Personal Canon #100: "ROPE"
Rope (1948) Directed by Alfred Hitchcock | Screenplay by Arthur Laurents, Hume Cronyn, and Ben Hecht based on the play "Rope's End" by Patrick Hamilton | Starring: James Stewart, John Dall, Farley Granger and Cedric Hardwicke | Production Company Transatlantic Pictures and Warner Bros | Released 08/28/48
Hitchcock and the Continuous Shot
Alfred Hitchcock served as auteur-theory training wheels for me. I doubt I'm alone in this. Perhaps it's the confines of his chosen genre that throw his presence as a director into such unmistakable relief. Or maybe it's his celebrity, cultivated through that famous profile, press-baiting soundbites, celebrated fetishes, and television fame. But what it comes down to is this: when watching a Hitchcock film, even uneducated moviegoers, even movie-loving children can suddenly wake up to the notion of the man behind the curtain. Movies do not merely exist. They are built. The realization can be thrilling: Someone is actually choreographing this whole spectacle for my amusement!
And on the subject of choreography I give you Alfred Hitchcock's Rope. I gave myself Rope, actually, it being the first Hitchcock I sought on my own as a budding film fanatic. 'Let's see what else this man behind the curtain, this wizard, can do.' In this case what he could do was quite a lot. Though Rope obviously represented a complex coordinated puzzle for the filmmaking team, the plot is unusually simple. Two former prep school mates kill a third for the thrill of it (this is no spoiler, just the opening scene). They chase their "perfect murder" with a cocktail party to which they've invited the victim's loved ones.
The film's claim to fame for whatever meager fame it has managed --and I'd argue that that's disproportionate to the elaborately perverse buffet it serves up as well as its pivotal place in the director's career (first color film, first post-fame failure, second attempt at a confined space thriller, a form which would reap perfection for the auteur on his third attempt: Rear Window, 1954) -- comes from Hitchcock's formal experimentation. For Rope he uses one camera, one set and only nine actors. And then, here's the famous part: Hitchcock films it all in one continuous shot. Or thereabouts --there are five or six noticeable edits (and a few more I'm told) but why quibble? Jimmy Stewart's reliably grounding charisma aside, Hitchcock is Rope's true movie star and Rope's continuous shot is the mythmaking close-up. It just happens to be stretched across the entire 80 minutes.

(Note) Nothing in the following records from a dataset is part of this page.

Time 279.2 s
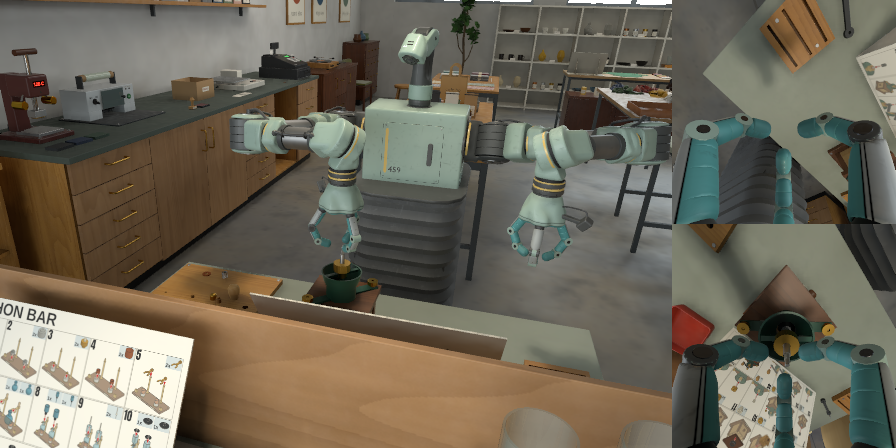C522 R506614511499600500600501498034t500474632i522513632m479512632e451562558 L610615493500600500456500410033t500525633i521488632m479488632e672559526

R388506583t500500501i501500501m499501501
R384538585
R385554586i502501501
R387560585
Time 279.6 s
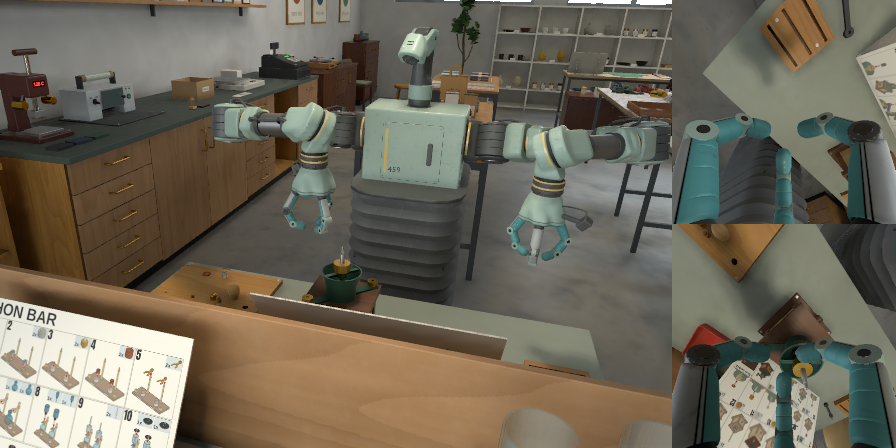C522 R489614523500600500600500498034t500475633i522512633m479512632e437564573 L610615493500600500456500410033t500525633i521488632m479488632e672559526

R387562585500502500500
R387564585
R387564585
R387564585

I hadn't watched Rope in a very long time and returning to it I found it sicker, funnier, and a bit sloppier than I remembered. Today it plays a little like an indie black comedy with a nasty dollop of winking gay panic. The relationship between the murderers is of the Leopold & Loeb school of evil homosexuals. Though this thriller was made in 1948, it could only read gayer if the men where shirtless or wearing leather harnesses.

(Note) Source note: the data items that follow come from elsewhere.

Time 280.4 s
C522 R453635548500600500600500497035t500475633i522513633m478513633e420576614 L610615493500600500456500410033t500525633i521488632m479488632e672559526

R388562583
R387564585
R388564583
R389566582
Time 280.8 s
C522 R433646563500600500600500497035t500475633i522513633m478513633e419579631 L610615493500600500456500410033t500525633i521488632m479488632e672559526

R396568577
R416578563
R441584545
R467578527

This, for instance, is how the post murder scene plays out...
Two men, having just done the dirty deed, argue. The more aggressive man, Brandon, complains that they couldn't do it with the lights on, in the sunshine. His partner in crime, Phillip, has instant regrets. He could only do it in the dark. A cigarette is lit. More small talk and then they stand uncomfortably close together popping the cork (yes, really) on a bottle of champagne.
Phillip: [guilt-ridden] Brandon, how did you feel?Brandon: When?Phillip: During it.Brandon: I don't know really... I don't remember feeling much of anything. [suddenly excited] Until his body went limp and I knew it was over!Phillip: [trembling] And then...Brandon: And then I felt...tremendously exhilarated. [Pause] H-h-how did you feel?
When I was younger, most of Rope's sexual content slipped by me, anyway. The contact high I got from it was unrelated to adult naughtiness. It provoked no juvenile tittering. No, the thrills came from Rope's easy to grasp experimentation. I simply loved the gimmick. I caught another glimpse of the man behind the curtain. I still feel the same way when I watch it: give me more of this. Provide me with an uninterrupted supply of auteurs who want to challenge themselves. Give me more Hitchcocks, Von Triers, Haynes, Soderberghs. Experiment with the form. And then I'll feel... tremendously exhilarated.
Reader Comments (3)
One of my favorite Hitchcocks. Once played a drinking game where we drank with every gay reference. It didn't take long before we were completely hammered.
I have always loved Rope, although it's not top-tier Hitchcock for me. What I love most about the "single take" is how inevitable it makes everything feel. That scene where the maid is taking everything off the chest where they stashed the body? It's horrifying because you just KNOW she's going to open it at some point - it's also a pretty nifty way of making us feel for these two (well, one-and-a-half) despicable characters. Have you read the play it's based on? Arthur Laurents (who was in a relationship with Farley Granger at the time) really punched up the gay subtext, which he got away with by keeping the Brit-speak "dear boy" to throw off the censors. Silly censors.
Oh, may I have a glass of Veuve too?